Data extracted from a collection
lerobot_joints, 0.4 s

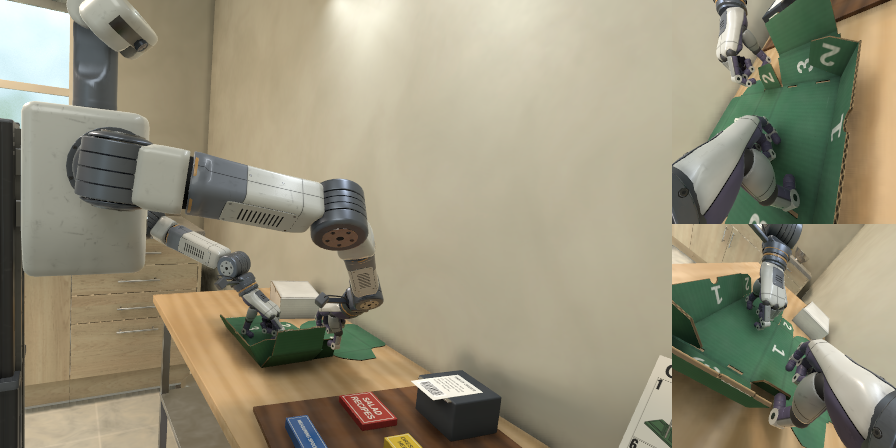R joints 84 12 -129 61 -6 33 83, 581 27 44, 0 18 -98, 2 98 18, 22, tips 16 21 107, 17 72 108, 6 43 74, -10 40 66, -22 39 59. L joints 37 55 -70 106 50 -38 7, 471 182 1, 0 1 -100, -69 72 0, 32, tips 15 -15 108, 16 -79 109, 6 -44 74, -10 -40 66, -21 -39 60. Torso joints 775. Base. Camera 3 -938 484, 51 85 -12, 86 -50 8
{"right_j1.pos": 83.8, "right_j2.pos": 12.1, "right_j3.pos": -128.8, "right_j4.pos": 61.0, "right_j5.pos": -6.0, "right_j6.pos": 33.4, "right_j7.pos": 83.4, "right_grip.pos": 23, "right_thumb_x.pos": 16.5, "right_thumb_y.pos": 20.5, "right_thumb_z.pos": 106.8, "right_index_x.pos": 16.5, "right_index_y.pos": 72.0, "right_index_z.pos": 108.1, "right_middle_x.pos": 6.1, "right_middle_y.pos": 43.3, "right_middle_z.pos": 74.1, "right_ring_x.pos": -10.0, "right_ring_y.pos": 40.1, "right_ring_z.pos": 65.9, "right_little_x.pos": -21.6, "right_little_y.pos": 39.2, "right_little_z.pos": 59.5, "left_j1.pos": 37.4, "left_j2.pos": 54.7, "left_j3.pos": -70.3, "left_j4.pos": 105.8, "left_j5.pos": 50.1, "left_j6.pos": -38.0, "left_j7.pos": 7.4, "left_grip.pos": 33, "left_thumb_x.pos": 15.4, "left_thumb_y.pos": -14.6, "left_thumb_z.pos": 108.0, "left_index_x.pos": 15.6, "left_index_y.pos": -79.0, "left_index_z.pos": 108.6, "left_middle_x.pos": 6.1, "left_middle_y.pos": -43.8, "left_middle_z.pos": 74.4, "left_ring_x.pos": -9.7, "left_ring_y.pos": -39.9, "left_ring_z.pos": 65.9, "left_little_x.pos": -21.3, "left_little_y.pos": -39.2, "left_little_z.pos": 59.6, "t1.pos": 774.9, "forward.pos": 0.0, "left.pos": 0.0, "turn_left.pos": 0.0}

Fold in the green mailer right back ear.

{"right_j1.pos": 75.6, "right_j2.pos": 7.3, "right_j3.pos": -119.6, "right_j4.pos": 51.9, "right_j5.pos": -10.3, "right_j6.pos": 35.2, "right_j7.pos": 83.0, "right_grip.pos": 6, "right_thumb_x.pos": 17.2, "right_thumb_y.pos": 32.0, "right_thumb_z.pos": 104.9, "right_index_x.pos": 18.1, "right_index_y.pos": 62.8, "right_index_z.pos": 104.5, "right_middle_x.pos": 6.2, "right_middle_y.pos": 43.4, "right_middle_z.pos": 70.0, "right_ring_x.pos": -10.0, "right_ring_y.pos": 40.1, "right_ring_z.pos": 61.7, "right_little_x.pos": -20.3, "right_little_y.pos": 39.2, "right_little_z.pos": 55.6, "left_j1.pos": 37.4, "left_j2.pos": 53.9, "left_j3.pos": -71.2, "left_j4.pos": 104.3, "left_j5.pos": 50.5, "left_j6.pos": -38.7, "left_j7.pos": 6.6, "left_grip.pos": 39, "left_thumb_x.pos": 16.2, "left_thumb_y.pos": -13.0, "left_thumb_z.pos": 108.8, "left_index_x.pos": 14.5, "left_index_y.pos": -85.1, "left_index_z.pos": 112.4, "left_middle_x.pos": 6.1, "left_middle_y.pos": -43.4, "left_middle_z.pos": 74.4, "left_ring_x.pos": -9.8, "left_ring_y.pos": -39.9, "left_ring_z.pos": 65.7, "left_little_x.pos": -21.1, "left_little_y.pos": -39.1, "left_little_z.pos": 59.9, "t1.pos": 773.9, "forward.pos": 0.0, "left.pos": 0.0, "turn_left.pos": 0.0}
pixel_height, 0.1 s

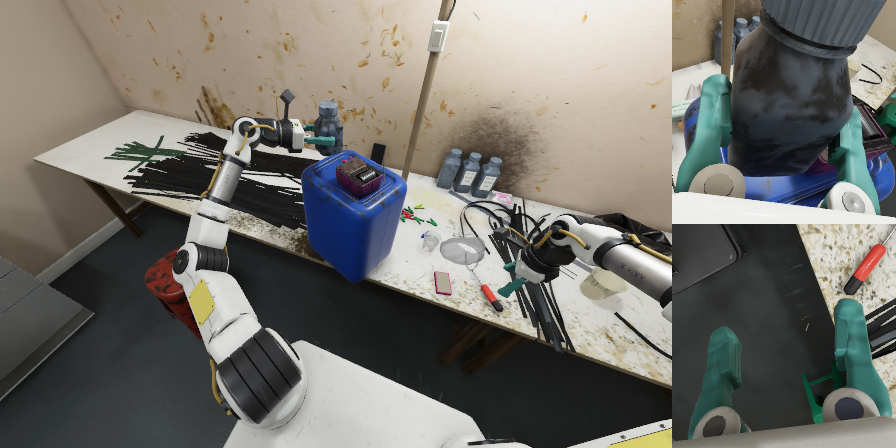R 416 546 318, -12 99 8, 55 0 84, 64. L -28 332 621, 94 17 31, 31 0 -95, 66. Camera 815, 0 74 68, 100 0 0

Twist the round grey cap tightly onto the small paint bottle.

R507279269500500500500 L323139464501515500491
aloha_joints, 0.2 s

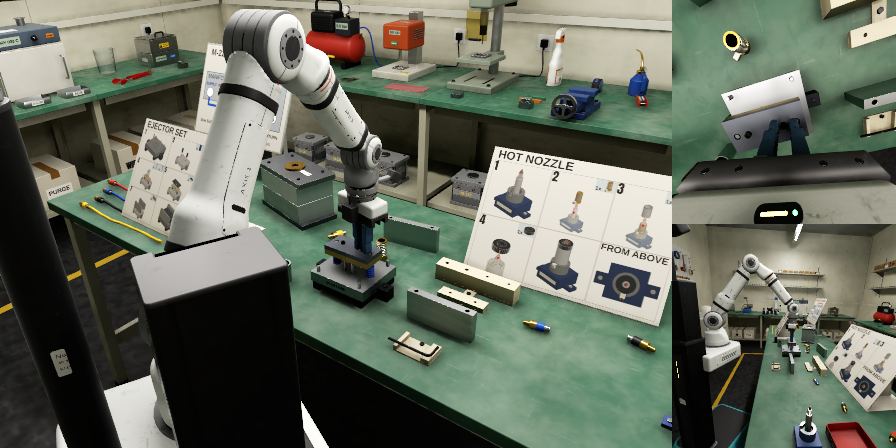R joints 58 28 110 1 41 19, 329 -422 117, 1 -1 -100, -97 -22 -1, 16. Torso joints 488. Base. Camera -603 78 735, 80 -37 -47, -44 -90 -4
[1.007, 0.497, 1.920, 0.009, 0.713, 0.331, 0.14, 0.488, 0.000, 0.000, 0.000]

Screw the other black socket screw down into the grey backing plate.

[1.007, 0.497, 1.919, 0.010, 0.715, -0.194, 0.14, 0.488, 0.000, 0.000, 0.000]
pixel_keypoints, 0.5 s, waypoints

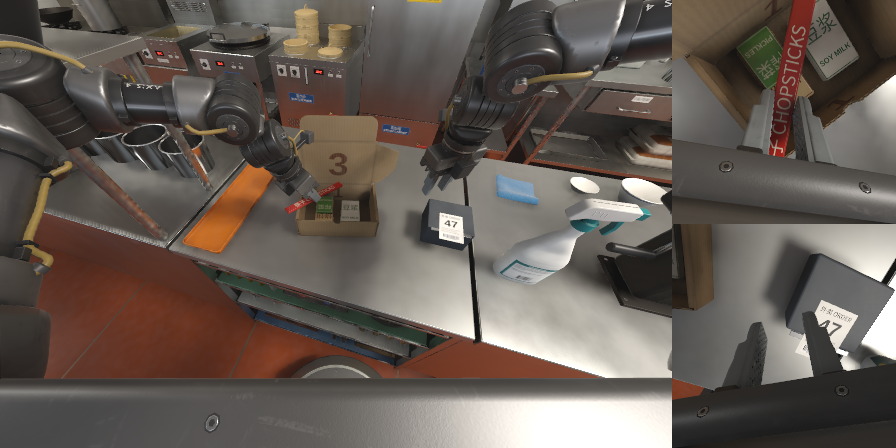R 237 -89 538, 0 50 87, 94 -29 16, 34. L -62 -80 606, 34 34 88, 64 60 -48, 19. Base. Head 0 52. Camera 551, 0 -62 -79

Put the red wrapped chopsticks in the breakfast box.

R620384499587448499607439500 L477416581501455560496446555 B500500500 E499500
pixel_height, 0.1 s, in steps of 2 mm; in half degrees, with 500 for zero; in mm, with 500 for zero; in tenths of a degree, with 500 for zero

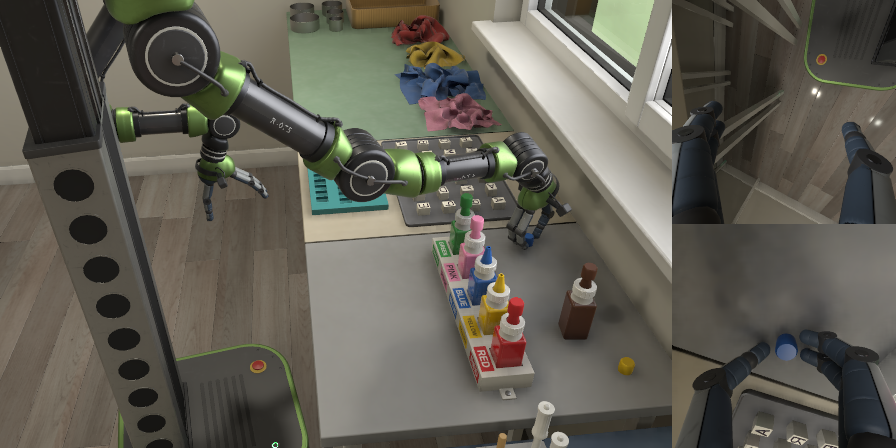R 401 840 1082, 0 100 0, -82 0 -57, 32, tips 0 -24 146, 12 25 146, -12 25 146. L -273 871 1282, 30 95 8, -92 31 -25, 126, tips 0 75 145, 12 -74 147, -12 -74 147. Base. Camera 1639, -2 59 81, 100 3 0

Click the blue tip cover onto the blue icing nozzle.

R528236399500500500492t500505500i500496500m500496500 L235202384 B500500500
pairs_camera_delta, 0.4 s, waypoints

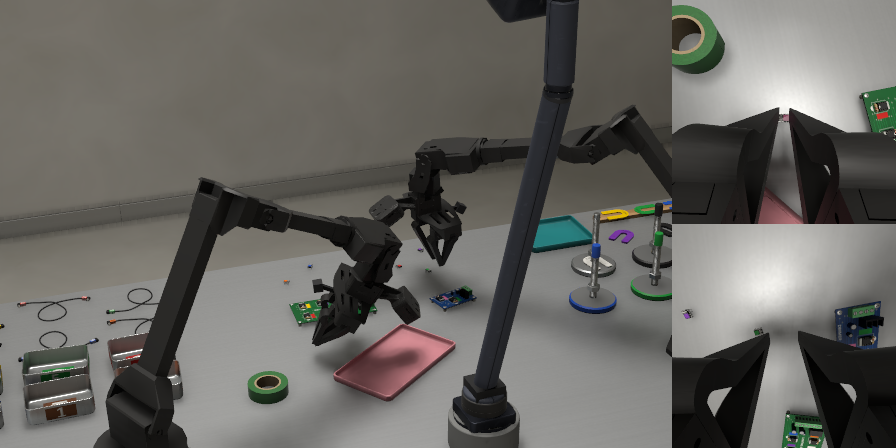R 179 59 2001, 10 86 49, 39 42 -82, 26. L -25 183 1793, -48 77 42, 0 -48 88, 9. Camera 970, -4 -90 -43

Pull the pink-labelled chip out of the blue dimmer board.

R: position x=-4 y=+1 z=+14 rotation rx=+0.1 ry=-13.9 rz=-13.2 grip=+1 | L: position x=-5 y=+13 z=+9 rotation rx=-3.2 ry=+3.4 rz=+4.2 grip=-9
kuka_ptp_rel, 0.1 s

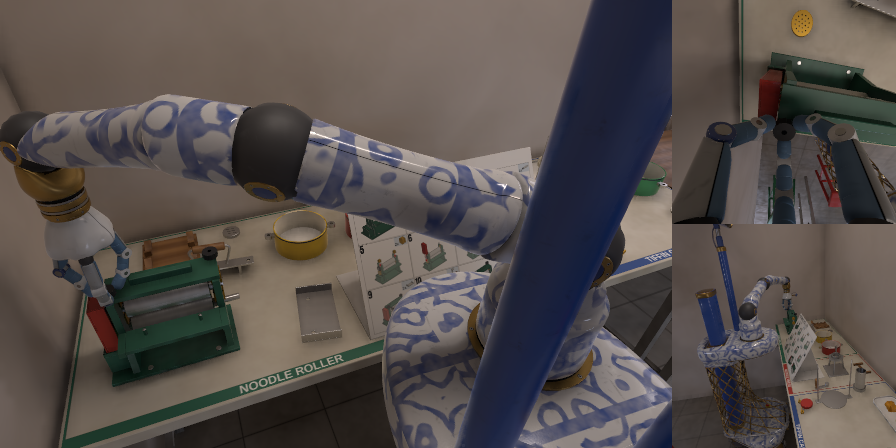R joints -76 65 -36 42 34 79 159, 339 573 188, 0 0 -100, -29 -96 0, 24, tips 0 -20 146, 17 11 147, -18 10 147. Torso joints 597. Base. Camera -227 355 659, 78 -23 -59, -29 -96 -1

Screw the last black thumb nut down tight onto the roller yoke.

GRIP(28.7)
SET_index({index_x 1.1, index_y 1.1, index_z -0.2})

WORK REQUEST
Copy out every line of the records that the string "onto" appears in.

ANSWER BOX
Twist the round grey cap tightly onto the small paint bottle.
Click the blue tip cover onto the blue icing nozzle.
Screw the last black thumb nut down tight onto the roller yoke.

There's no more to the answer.